猫の名はちょいと。

都内で編集として働く30代。猫と映画と音楽をこよなく愛する女が綴る、ささやかな日常。

【映画】「マリッジ・ストーリー」家族は染みついちゃうもの

莫大な資金力もさることながら、アダムドライバーとスカーレットヨハンソンという配役をやってのけたnetflix

映画の形がこんなにも変わるとは…と驚くばかり。

わたしはamazonプライムしか入っていないので、話題の「マリッジ・ストーリー」を渋谷のアップリンクで観てきた。

 

映画「パターソン」でアダムドライバーにはまり、太いくぐもった声も大好きになった。彼が演じる普通の男が、ほんとうに普通でよい。

 

この映画は離婚へ向かっていく夫婦のストーリーなので、ずっと揉めているし、明るい映画ではない。でも二人が互いに認めあっていたこと、愛し合っていたと分かるシーンが散りばめられているから、家族になることの尊さも感じる温かいストーリーだ。

 

グッときたのは、妻が離婚間際だというのに夫の伸びた髪をカットしてあげたり、ほどけた靴紐を結んであげるシーン。愛情が冷めたとしても、家族という形がしっかり染みつき、体が勝手にお世話してしまうのはすごくわかる。

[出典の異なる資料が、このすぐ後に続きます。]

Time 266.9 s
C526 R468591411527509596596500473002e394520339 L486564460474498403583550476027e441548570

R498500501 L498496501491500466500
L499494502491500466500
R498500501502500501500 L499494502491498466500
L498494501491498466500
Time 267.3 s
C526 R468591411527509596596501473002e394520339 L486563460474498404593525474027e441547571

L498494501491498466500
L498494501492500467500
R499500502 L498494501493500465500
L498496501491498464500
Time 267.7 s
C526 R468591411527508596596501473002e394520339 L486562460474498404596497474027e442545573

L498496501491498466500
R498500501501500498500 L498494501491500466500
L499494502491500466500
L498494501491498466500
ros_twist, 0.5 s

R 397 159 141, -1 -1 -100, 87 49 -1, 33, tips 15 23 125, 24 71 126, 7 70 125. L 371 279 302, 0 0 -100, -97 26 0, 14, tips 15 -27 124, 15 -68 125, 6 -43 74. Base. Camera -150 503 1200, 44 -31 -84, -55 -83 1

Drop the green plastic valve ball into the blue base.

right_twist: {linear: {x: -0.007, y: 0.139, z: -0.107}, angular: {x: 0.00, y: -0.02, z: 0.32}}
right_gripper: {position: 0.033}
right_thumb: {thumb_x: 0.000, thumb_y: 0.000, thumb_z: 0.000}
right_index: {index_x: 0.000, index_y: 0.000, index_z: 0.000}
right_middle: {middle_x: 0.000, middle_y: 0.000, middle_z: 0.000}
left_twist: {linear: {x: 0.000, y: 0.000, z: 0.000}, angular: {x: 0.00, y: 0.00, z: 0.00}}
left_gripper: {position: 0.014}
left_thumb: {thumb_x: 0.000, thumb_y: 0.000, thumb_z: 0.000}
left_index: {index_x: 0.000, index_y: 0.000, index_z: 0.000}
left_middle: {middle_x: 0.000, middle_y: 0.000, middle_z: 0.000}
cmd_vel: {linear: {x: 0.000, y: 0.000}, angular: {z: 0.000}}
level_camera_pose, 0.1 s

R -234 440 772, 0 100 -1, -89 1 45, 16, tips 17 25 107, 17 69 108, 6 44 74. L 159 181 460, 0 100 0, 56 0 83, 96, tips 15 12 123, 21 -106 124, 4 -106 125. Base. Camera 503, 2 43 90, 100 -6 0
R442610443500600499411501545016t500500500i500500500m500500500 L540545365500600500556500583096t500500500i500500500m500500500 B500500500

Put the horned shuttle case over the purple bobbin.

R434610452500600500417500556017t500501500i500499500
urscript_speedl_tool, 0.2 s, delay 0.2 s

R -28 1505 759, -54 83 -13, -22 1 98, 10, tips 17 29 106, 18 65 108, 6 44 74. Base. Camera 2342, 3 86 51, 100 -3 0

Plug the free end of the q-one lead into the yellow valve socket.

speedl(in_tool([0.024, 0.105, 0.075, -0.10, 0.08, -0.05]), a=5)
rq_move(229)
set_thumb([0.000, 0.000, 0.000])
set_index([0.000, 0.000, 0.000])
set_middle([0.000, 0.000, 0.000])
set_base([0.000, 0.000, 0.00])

女というものは、無意識で相手の身なりや変化を観察しており、それを伝えたところで行動しないから自分がやった方が早い!と世話を焼いてしまう。

 

スカーレットヨハンソン演じる妻の、夫への愛情や嫉妬、もっと自分を見てほしいという気持ちにも共感するところがあった。仕事に夢中な夫、仲間に頼りにされる夫はすごくステキだけど、自分のことを見てほしい。お互いに向き合うこともなく、前だけを向いて生活する相棒になりたくない。「君だって今まで幸せだったろう」と言われ、「わたしの事を何も知らないくせに!」とさけぶ妻の言葉がズーンと重かった。

 

お互いを尊重しつつ、生活を営むということはハイレベルだよな。

夫婦はなってみなきゃ分からんなぁ。